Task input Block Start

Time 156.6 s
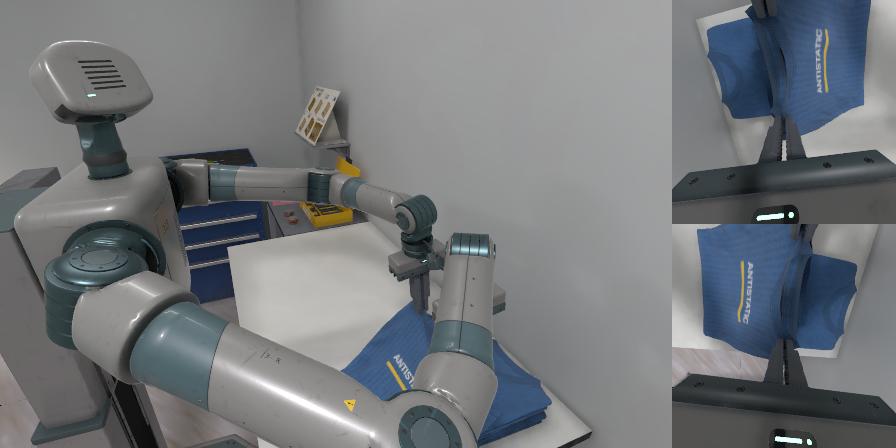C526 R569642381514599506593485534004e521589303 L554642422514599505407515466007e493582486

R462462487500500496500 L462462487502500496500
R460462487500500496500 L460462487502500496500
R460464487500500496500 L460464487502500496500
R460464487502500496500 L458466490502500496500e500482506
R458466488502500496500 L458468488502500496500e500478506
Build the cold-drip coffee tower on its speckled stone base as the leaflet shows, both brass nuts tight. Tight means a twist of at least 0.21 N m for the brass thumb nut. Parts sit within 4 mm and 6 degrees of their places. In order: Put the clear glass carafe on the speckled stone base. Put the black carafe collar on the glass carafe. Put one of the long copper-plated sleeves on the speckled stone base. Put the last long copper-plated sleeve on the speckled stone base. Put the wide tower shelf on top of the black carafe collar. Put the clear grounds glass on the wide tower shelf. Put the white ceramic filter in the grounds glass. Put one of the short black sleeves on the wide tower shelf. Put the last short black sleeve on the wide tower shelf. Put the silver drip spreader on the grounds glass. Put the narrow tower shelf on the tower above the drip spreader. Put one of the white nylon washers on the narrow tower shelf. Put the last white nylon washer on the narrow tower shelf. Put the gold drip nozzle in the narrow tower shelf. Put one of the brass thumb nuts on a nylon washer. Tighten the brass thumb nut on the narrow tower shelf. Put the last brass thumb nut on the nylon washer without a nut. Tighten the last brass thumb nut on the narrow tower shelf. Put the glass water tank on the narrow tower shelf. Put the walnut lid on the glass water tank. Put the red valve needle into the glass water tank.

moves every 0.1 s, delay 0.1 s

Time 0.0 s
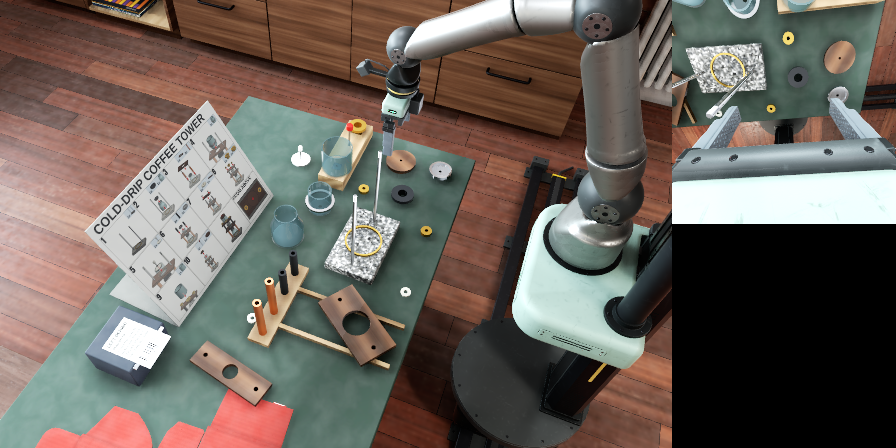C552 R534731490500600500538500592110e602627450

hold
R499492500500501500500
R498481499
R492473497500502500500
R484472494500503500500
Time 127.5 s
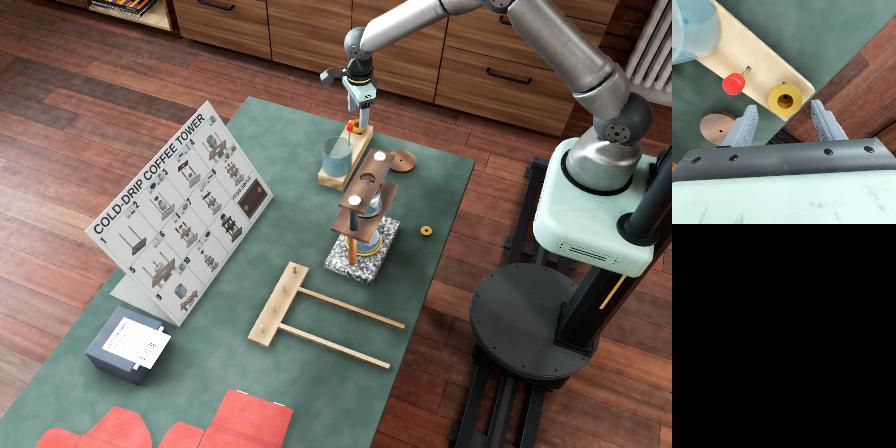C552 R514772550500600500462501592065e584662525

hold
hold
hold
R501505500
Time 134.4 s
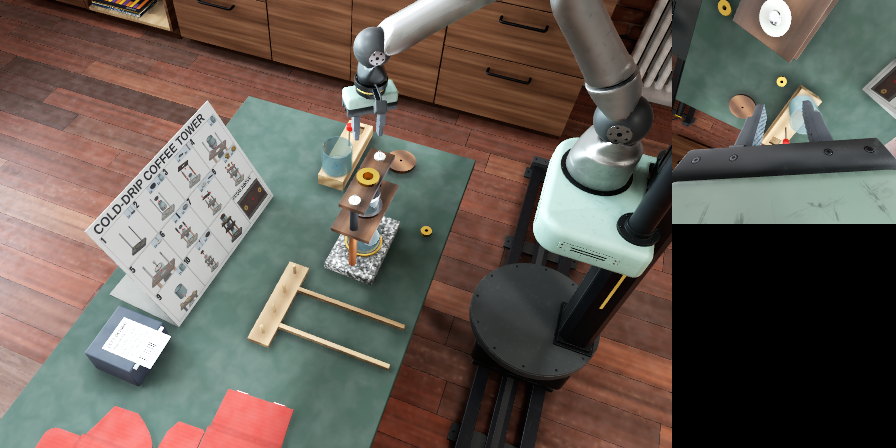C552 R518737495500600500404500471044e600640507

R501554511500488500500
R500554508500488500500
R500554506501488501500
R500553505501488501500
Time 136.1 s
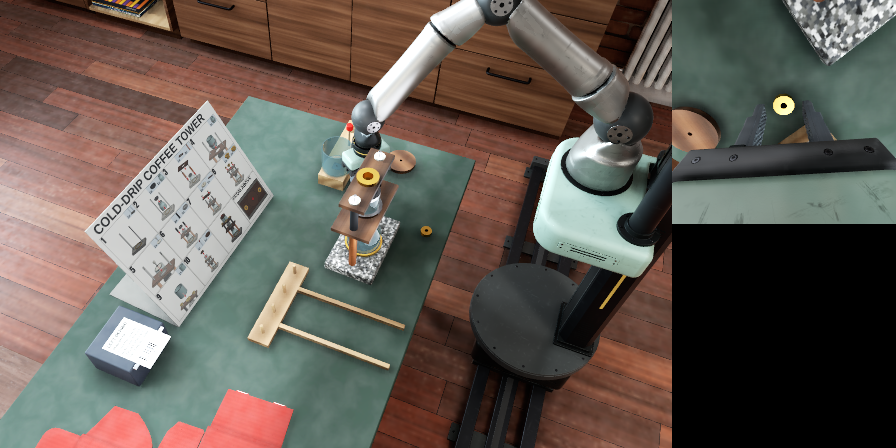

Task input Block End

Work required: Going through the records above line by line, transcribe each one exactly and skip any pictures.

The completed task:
Time 156.6 s
C526 R569642381514599506593485534004e521589303 L554642422514599505407515466007e493582486

R462462487500500496500 L462462487502500496500
R460462487500500496500 L460462487502500496500
R460464487500500496500 L460464487502500496500
R460464487502500496500 L458466490502500496500e500482506
R458466488502500496500 L458468488502500496500e500478506
Build the cold-drip coffee tower on its speckled stone base as the leaflet shows, both brass nuts tight. Tight means a twist of at least 0.21 N m for the brass thumb nut. Parts sit within 4 mm and 6 degrees of their places. In order: Put the clear glass carafe on the speckled stone base. Put the black carafe collar on the glass carafe. Put one of the long copper-plated sleeves on the speckled stone base. Put the last long copper-plated sleeve on the speckled stone base. Put the wide tower shelf on top of the black carafe collar. Put the clear grounds glass on the wide tower shelf. Put the white ceramic filter in the grounds glass. Put one of the short black sleeves on the wide tower shelf. Put the last short black sleeve on the wide tower shelf. Put the silver drip spreader on the grounds glass. Put the narrow tower shelf on the tower above the drip spreader. Put one of the white nylon washers on the narrow tower shelf. Put the last white nylon washer on the narrow tower shelf. Put the gold drip nozzle in the narrow tower shelf. Put one of the brass thumb nuts on a nylon washer. Tighten the brass thumb nut on the narrow tower shelf. Put the last brass thumb nut on the nylon washer without a nut. Tighten the last brass thumb nut on the narrow tower shelf. Put the glass water tank on the narrow tower shelf. Put the walnut lid on the glass water tank. Put the red valve needle into the glass water tank.

moves every 0.1 s, delay 0.1 s

Time 0.0 s
C552 R534731490500600500538500592110e602627450

hold
R499492500500501500500
R498481499
R492473497500502500500
R484472494500503500500
Time 127.5 s
C552 R514772550500600500462501592065e584662525

hold
hold
hold
R501505500
Time 134.4 s
C552 R518737495500600500404500471044e600640507

R501554511500488500500
R500554508500488500500
R500554506501488501500
R500553505501488501500
Time 136.1 s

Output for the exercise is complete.